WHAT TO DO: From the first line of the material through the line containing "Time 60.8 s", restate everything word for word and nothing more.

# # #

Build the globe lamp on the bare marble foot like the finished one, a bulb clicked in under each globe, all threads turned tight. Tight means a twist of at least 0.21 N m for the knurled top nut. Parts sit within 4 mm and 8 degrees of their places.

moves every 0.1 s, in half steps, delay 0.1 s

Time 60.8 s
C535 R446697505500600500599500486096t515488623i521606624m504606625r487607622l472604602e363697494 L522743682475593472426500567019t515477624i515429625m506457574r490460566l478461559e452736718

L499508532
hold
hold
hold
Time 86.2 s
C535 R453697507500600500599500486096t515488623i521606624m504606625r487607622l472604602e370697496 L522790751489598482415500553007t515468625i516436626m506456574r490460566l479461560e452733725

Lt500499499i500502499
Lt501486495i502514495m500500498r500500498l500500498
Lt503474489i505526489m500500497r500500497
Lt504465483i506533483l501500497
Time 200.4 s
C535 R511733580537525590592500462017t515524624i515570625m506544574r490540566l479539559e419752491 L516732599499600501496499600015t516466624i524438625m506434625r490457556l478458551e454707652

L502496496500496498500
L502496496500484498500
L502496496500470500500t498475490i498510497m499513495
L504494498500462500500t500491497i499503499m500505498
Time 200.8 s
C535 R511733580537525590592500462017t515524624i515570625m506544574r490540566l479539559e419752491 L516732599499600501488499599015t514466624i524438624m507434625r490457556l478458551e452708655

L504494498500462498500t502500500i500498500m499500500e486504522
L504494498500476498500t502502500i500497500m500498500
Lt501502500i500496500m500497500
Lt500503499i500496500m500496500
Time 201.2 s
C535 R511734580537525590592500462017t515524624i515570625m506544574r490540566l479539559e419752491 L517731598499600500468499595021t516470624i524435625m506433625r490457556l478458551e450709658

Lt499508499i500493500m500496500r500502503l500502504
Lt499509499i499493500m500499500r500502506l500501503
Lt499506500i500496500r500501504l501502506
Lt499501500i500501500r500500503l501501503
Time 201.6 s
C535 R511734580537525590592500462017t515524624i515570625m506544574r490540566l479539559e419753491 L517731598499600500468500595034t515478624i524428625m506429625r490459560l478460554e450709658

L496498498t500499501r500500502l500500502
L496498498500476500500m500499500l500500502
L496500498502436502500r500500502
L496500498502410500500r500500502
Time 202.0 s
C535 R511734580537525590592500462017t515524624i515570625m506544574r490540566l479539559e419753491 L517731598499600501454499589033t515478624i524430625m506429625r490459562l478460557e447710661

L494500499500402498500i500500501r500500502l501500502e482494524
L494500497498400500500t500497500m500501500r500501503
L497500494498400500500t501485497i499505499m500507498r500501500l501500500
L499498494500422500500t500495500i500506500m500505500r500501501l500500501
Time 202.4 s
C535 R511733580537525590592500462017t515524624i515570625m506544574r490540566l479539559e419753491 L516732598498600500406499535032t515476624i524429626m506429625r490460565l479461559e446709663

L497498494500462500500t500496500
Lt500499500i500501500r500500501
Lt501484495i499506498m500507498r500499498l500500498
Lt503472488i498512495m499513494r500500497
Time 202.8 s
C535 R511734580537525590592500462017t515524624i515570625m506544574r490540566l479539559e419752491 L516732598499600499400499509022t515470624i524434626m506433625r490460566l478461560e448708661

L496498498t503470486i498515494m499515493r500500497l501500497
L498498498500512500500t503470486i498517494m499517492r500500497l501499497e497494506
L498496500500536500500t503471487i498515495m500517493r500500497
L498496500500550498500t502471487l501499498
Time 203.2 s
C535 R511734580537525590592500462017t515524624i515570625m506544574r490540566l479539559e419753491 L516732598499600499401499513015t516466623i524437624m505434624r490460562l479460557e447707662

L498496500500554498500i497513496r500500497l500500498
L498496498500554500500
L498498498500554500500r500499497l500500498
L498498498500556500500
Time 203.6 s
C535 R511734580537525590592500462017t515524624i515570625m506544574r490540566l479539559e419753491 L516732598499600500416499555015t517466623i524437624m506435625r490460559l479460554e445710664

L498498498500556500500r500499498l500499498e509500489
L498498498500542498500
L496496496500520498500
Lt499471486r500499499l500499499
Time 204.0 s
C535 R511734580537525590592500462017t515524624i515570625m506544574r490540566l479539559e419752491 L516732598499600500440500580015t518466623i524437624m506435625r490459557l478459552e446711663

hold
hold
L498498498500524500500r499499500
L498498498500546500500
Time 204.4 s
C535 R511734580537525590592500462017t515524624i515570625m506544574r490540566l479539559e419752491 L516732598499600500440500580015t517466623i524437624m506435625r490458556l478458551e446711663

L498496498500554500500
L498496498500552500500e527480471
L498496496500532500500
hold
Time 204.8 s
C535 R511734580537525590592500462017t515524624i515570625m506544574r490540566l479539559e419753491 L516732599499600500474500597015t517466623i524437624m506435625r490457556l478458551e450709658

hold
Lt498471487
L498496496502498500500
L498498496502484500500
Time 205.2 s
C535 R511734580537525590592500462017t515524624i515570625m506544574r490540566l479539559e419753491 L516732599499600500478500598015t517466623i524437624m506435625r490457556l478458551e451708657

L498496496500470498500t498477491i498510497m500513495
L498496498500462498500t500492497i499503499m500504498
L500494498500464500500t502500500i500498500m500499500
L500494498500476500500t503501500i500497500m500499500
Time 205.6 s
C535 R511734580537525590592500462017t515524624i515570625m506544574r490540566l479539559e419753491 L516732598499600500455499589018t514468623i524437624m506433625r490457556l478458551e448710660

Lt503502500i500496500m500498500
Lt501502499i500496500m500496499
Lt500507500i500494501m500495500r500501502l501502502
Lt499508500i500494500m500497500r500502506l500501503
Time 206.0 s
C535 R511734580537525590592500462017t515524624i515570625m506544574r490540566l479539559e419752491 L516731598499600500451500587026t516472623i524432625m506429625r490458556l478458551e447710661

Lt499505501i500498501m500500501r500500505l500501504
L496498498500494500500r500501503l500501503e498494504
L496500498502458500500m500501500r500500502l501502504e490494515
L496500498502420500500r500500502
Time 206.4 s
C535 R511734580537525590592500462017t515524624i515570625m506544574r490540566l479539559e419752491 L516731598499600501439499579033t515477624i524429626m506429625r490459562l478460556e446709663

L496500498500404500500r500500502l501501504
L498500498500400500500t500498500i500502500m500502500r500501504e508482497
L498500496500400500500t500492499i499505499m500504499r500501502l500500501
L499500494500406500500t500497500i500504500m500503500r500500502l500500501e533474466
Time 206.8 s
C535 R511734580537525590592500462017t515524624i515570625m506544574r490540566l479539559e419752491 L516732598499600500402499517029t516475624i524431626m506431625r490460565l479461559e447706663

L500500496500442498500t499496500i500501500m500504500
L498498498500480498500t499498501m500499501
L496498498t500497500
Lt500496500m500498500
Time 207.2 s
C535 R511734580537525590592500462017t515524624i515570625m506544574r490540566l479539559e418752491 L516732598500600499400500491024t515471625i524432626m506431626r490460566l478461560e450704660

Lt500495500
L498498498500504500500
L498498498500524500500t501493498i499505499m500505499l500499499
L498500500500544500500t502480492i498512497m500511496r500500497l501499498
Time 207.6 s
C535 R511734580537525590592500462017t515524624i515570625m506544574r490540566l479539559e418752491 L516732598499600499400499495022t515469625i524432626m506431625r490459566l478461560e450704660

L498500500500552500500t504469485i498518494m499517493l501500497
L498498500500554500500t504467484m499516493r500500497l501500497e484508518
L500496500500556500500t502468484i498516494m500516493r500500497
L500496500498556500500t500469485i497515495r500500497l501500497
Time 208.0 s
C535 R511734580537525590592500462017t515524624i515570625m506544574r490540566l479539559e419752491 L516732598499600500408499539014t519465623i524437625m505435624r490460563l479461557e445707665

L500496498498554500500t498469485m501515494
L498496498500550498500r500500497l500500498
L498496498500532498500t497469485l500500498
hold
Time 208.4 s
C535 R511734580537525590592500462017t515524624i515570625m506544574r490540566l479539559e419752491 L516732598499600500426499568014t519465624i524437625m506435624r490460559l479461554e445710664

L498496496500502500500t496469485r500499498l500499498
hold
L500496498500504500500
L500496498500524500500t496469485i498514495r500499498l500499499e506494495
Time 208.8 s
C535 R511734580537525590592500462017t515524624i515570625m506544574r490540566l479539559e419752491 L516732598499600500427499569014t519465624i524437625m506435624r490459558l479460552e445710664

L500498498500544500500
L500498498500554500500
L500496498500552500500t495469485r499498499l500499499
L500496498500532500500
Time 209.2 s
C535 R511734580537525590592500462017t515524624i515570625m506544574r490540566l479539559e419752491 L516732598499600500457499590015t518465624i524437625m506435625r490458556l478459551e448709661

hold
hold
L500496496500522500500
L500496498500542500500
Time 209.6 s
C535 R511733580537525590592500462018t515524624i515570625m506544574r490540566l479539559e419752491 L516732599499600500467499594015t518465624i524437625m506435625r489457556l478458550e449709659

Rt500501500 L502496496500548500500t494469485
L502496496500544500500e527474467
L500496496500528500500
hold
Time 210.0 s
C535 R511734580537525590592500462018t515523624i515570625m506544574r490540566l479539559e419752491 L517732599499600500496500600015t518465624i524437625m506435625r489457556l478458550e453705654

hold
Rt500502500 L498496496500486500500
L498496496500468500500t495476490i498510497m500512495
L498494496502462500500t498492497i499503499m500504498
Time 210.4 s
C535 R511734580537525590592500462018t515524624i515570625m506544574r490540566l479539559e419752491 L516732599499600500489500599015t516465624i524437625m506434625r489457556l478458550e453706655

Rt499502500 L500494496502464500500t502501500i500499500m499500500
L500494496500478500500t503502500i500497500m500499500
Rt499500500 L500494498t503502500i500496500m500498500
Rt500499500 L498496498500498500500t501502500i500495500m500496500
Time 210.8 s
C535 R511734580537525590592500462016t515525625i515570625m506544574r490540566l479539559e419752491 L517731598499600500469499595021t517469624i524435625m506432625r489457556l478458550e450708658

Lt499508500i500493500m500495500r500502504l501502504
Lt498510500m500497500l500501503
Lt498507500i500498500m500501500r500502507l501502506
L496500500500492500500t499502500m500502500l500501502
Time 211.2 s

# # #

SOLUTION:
Build the globe lamp on the bare marble foot like the finished one, a bulb clicked in under each globe, all threads turned tight. Tight means a twist of at least 0.21 N m for the knurled top nut. Parts sit within 4 mm and 8 degrees of their places.

moves every 0.1 s, in half steps, delay 0.1 s

Time 60.8 s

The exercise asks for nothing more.